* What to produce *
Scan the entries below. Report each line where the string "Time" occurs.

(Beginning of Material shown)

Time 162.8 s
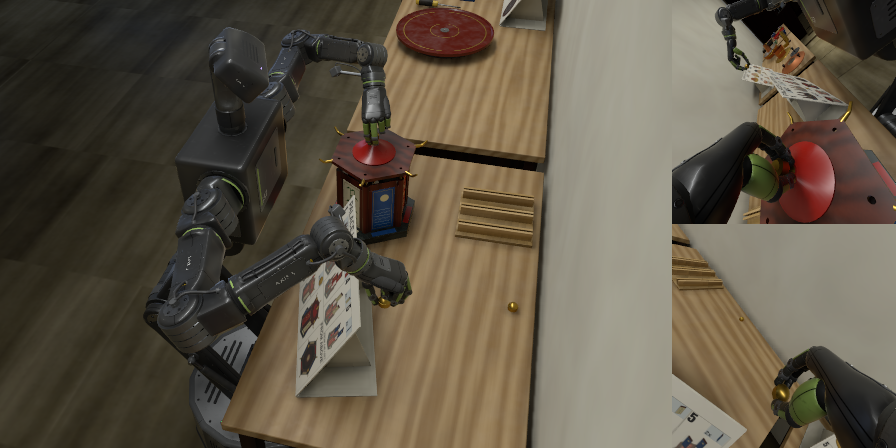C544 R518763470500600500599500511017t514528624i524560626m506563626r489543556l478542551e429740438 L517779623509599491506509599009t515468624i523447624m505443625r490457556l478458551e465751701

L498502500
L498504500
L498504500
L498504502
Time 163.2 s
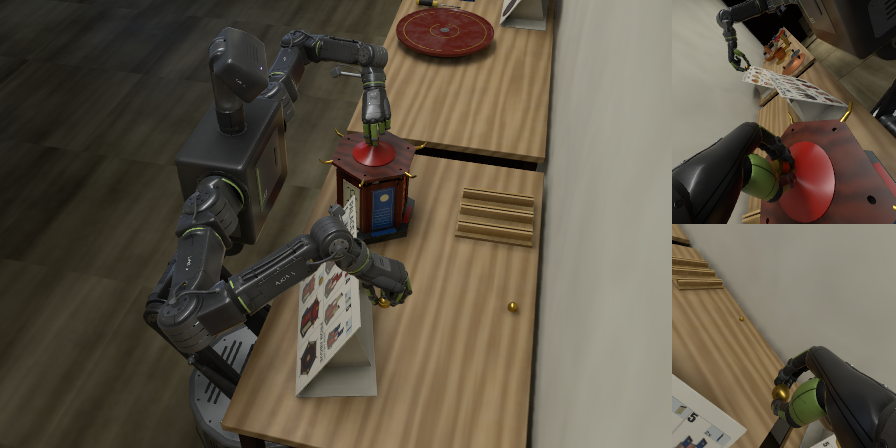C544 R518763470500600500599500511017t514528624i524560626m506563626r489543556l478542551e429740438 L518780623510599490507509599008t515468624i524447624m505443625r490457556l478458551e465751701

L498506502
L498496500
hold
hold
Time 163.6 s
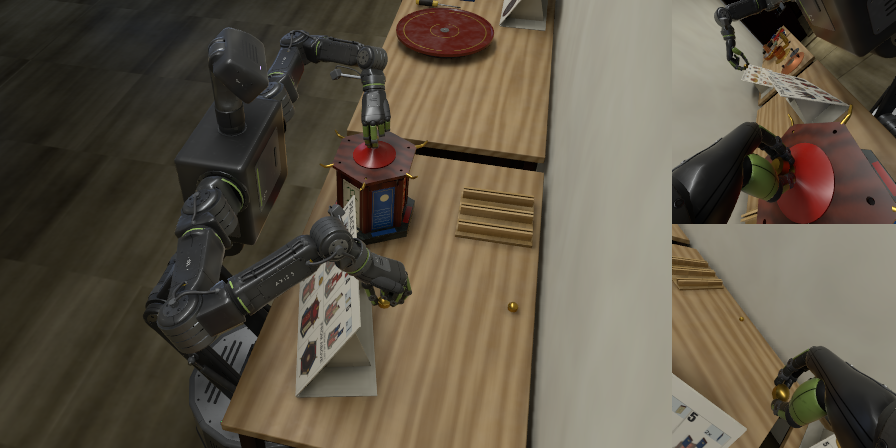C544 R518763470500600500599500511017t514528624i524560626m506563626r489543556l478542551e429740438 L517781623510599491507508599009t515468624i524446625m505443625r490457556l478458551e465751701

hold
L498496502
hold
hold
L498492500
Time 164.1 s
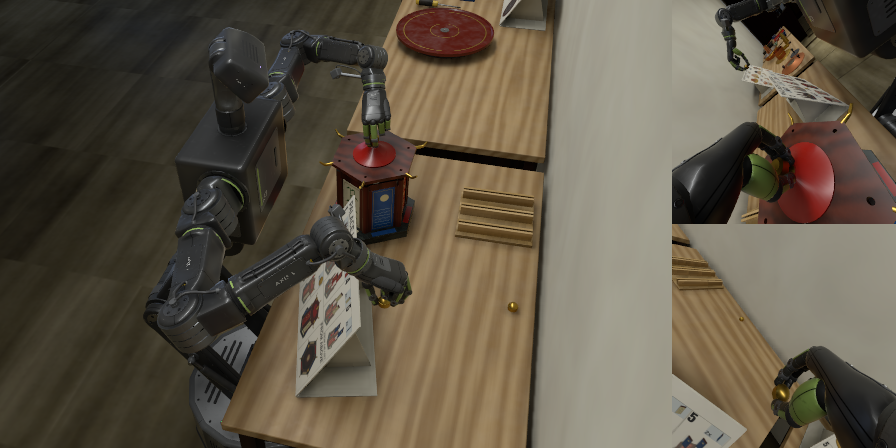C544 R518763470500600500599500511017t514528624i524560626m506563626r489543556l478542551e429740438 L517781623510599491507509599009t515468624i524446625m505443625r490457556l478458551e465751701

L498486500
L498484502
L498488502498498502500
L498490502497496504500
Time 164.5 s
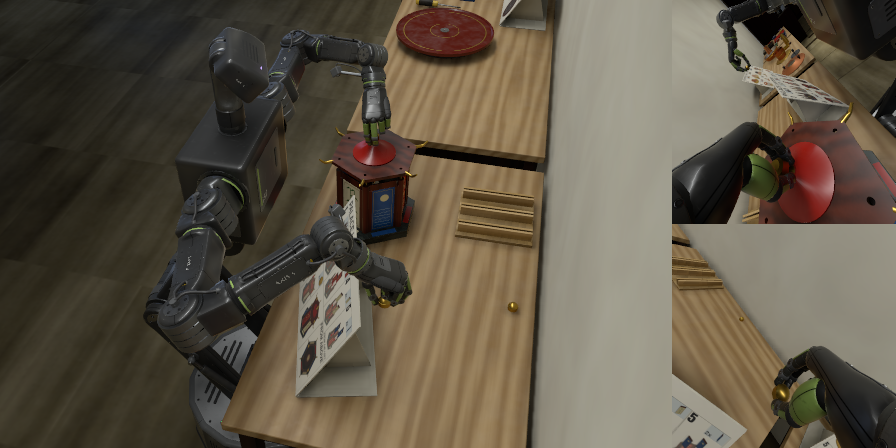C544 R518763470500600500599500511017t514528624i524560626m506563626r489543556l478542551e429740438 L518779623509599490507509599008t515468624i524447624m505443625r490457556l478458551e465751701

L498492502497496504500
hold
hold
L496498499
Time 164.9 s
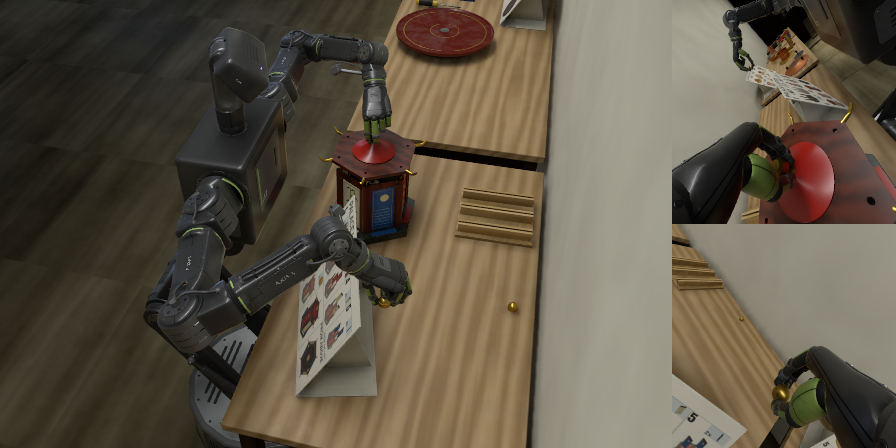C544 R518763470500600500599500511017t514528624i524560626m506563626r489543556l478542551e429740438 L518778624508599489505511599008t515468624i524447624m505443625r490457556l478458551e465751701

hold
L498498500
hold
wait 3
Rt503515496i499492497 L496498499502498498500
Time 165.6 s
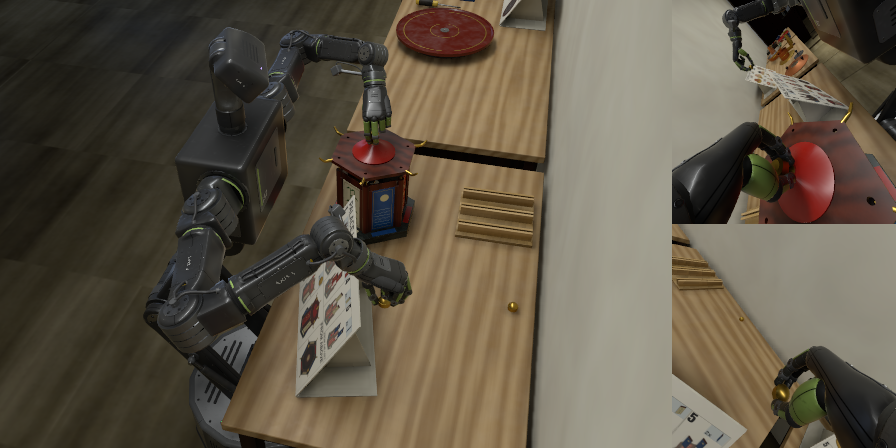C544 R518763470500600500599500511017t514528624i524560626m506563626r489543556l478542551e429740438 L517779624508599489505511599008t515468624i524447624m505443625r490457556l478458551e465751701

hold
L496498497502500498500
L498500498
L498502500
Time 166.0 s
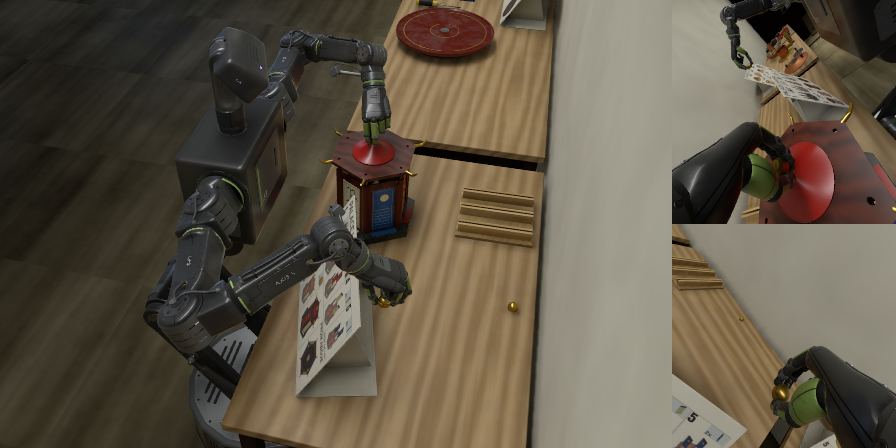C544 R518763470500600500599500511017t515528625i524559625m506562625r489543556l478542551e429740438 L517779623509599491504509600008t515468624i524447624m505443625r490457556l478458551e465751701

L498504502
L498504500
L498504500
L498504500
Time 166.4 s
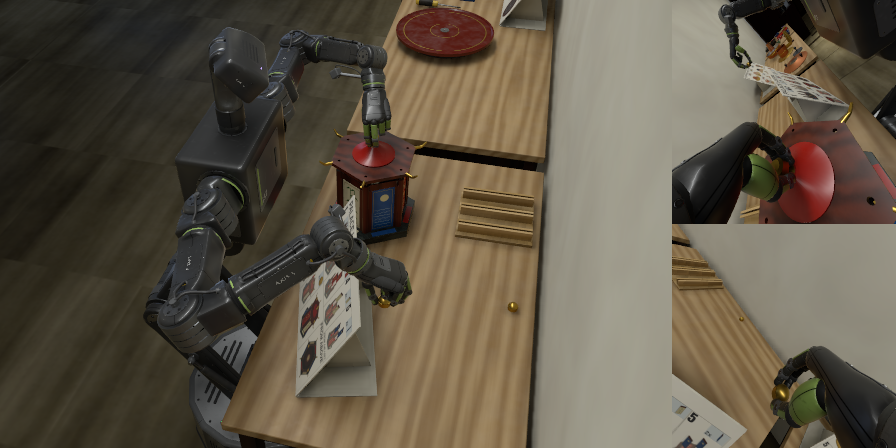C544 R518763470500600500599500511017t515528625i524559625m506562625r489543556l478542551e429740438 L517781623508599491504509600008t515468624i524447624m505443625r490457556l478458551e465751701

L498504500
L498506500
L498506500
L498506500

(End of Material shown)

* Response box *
Time 162.8 s
Time 163.2 s
Time 163.6 s
Time 164.1 s
Time 164.5 s
Time 164.9 s
Time 165.6 s
Time 166.0 s
Time 166.4 s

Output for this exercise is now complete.